From Fig. 4, we know that the computation time of the CBSC multiplication is proportional to the weight  $w_j$ . If we perform the convolution multiplication in parallel with all weight elements in the kernel, the computation time depends on the largest weight element. To mitigate this problem, we follow a similar idea of BISC based matrix vector multiplier (MVM) as [12]: We change the convolution loop order so that the multiplication operations that use the same weight element should carry out simultaneously, which is shown in Fig. 6. This contrasts with the conventional method where the products of the input feature map  $x_i$  and the filter kernel  $w_j$  are summed up at once to obtain the output element.

#### B. Dynamic fixed-point data for ARSC

A typical 16-bit fixed-point data type is usually sufficient for training neural networks for hardware accelerators with no loss in classification accuracy [20]. 8-bit precision is sufficient for inference with minimal accuracy error loss [21]. In this work, we use the dynamic fixed-point data type for each CONV layer [22].

A dynamic fixed-point x stores a value as follows:

$$value = (-1)^{s} \cdot \sum_{i=0}^{BW-2} 2^{i} \cdot x_{i} \cdot 2^{-fl}$$
 (2)

where  $x_i$  is the ith bit of data x. Here BW is the bit-width with the highest bit as the sign bit.  $2^{-fl}$  is the scale factor and fl is determined by the floating range and quantized range for each CONV layer. The equation (2) can be viewed as an ordinary binary fixed-point number multiplied by a scale factor. As a result, for dynamic fixed-point data, we only needs the integer operation and bit shifting operations in DNN computing, which is more efficient.

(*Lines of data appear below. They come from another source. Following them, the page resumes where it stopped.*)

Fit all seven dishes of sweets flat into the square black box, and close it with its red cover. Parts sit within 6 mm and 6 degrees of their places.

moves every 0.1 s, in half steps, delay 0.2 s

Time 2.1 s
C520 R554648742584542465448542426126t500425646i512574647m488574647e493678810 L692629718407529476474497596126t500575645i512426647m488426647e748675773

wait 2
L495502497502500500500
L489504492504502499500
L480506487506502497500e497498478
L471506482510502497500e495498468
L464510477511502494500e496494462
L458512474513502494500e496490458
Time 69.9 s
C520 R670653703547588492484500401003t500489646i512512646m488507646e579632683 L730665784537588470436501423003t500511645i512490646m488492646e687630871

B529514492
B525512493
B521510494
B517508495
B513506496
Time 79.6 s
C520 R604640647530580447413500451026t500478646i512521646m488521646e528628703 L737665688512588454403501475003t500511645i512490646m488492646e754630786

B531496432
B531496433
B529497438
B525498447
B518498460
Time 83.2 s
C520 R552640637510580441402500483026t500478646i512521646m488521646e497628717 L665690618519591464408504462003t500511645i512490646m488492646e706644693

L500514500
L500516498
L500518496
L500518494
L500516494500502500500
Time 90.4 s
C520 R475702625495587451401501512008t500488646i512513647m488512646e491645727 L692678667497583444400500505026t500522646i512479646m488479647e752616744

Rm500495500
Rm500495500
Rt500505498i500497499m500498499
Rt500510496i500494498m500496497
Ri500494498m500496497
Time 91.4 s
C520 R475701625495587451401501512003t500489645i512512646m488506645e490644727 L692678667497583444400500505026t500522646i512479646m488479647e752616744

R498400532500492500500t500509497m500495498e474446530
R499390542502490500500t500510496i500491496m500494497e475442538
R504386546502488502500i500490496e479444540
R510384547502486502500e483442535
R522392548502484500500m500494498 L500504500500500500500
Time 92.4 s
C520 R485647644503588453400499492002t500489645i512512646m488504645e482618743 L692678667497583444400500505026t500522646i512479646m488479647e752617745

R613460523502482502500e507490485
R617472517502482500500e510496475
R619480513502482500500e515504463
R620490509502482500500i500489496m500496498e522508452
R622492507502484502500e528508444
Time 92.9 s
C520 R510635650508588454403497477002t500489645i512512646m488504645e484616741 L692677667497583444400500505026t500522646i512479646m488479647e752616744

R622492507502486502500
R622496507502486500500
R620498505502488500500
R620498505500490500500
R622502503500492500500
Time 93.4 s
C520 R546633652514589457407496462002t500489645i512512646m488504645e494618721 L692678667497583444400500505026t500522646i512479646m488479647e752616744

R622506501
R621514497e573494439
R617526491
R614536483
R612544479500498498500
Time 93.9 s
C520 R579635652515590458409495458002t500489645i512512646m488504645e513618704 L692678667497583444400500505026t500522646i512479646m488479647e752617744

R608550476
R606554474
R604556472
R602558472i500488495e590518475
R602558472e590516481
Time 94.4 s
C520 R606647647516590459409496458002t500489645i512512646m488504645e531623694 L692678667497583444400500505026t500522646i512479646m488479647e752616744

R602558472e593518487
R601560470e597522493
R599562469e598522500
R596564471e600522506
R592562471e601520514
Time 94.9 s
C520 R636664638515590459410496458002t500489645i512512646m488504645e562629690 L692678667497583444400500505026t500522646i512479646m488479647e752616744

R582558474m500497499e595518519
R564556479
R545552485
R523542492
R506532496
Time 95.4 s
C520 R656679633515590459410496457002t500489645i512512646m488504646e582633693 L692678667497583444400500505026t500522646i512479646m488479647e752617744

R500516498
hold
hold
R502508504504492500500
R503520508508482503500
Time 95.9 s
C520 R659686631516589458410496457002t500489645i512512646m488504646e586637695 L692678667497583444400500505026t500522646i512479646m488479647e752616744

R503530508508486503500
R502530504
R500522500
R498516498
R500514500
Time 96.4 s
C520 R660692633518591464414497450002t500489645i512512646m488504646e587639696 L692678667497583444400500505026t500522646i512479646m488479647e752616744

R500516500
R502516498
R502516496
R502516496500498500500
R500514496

To convert a floating-point number to a dynamic fixed-point data, we perform the following symmetric quantization scheme for both weights and input activation:

$$x_{\text{quant}} = \text{round}(\frac{x_{\text{float}}}{2^{BW-1-fl}} \cdot (2^{BW-1} - 1))$$
 (3)

If we define  $f_{\rm up}={\rm argmin}(2^{f_{\rm up}}>x)$ , which means  $2^{f_{\rm up}}$  is the minimum value that is larger than the floating data x of interest. For example, if the maximum weight is 3.2, then the minimum power of two can cover 3.2 is 4, hence  $f_{\rm up}=2$ . BW is the bit-width of the quantized number with a sign bit, then  $fl=BW-f_{\rm up}-1$ .

Now, we perform some error analysis for ARSC computing. If we use the dynamic fixed-point data type in regular multiplication operation, the multiplication result is  $x_{\rm quant} \cdot w_{\rm quant}$ . The measurement error of  $x_{\rm quant}$  or  $w_{\rm quant}$  is within there quantization stepsize.

As discussed in subsection II-B, if we use the CBSC multiplier with the same bit-width, the result is  $round(x_{\rm quant}\cdot w_{\rm quant}/2^{BW-1})\cdot 2^{BW-1}$ . When we truncate 1 bit from the data (weight or activation), the CBSC multiplication result becomes:

$$\operatorname{round}(\frac{x_{\text{quant}}}{2} \cdot \frac{w_{\text{quant}}}{2^{BW}}) \cdot 2^{BW+1} \tag{4}$$

Using the same example in Fig. 3, the 5-bit signed CBSC multiplication has input x=13, w=9 and BW=5. When we reduce the CBSC input and computation bit-width from 5-bit to 4-bit, which means  $BW_{new}=4$  and truncate x from 13 to 6, truncate w from 9 to 4, then based on (4), the CBSC counter output will be 3. The final result is  $3 \cdot 2^5 = 96$ . As we can see, one-bit truncation will enlarge the computation error because the output result resolution has dropped from  $2^{BW}$  to  $2^{bw+1}$ . The floating number can be approximately recovered from the quantized number by simply multiplying the scale factor:

$$x_{\text{float}} = x_{\text{quant}} * 2^{-fl} \tag{5}$$

For the proposed ARSC DNN accelerator, we adopt the layer-wise quantization scheme in which each CNN layer has its quantization scale factor. In this way, we replace the floating number multiplication by the bit-shifting operation to reduce the DSP occupation and improve the throughput.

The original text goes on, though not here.